594. Whip It Good: The obligation for the courts to lash violators
…if the guilty one is liable to lashes… (Deuteronomy 25:2)
The beis din has an obligation to administer the penalty of whiplashes for violating certain laws. Lashes were given in multiples of three and the maximum number of lashes that might be given was 39. One-third of the lashes were administered on the convicted offender's front and two-thirds on his back.
The reason for this mitzvah was to penalize the sinner in this world so that he should change his ways and still merit a desirable afterlife.
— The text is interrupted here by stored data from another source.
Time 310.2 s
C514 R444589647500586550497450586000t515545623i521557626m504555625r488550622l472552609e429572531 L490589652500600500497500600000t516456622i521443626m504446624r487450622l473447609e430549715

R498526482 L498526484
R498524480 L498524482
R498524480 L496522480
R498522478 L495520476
For this reason, the offender was examined to determine how many lashes he should be able to endure, since accidentally killing him would be counter productive. (Since lashes were given in multiples of three, if one was judged to be able to withstand 20 lashes, he was given 18, not 21.) If the one being lashed seems unable to endure his punishment, or if he soiled himself, the whiplashes were stopped.
Lashes could be given by a beis din of three judges (as opposed to a larger court of 23). However, the members of the beis din needed to have the original semicha (ordination) in order to have the authority to impose this penalty.
This mitzvah only applies in Israel at at time of the original ordination. It is discussed in the Talmud in the tractates of Makkos (22a-23b) and Kesubos (35a-b). This mitzvah is codified in the Mishneh Torah in the sixteenth chapter of Hilchos Sanhedrin and is #224 of the 248 positive mitzvos in the Rambam’s Sefer HaMitzvos.